В тот день Вален спросил у Винклера, как тот оказался в Париже и как встретил Бартлбута. Но Винклер ответил только, что это произошло потому, что он был молод.

Глава IX

Комнаты для прислуги, 3

В этой комнате художник Хюттинг поселил свою прислугу, Жозефа и Этель.

Жозеф Нието — шофер и подсобный рабочий. Это парагваец лет сорока, в прошлом старший матрос на торговом флоте.

Этель Роджерс, голландка двадцати шести лет, служит кухаркой и кастеляншей.

Почти всю комнату занимает огромная кровать в стиле ампир со стойками, которые увенчаны до блеска начищенными медными шарами. Этель Роджерс занята утренним туалетом за ширмой из рисовой бумаги с цветочным орнаментом, через которую перекинута большая кашемировая шаль.
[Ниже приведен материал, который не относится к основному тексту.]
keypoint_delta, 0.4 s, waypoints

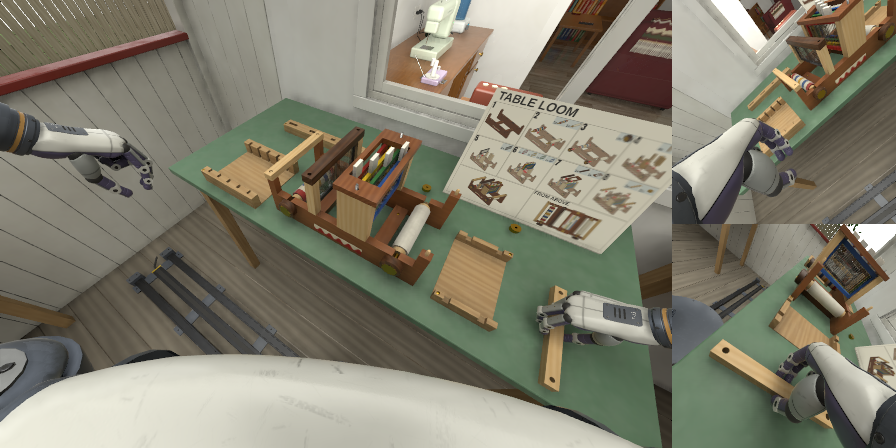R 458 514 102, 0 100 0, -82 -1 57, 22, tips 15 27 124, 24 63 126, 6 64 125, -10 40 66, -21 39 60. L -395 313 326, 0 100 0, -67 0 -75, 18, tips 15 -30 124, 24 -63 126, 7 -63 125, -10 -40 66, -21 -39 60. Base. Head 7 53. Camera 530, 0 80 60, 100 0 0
Нието, в белой вышитой рубашке и черных брюках на широком ремне, лежит на кровати; в левой руке, поднятой до уровня глаз, он держит письмо с маркой ромбовидной формы, изображающей статую Симона Боливара, а в правой, украшенной перстнем с печаткой на среднем пальце, — зажигалку с язычком пламени, как если бы он собирался сжечь только что полученное письмо.

Между кроватью и дверью находится вырезанный из какого-то фруктового дерева небольшой комод, на котором стоит бутылка виски марки «Black and White», узнаваемой по двум собакам на этикетке, и тарелка с солеными крекерами.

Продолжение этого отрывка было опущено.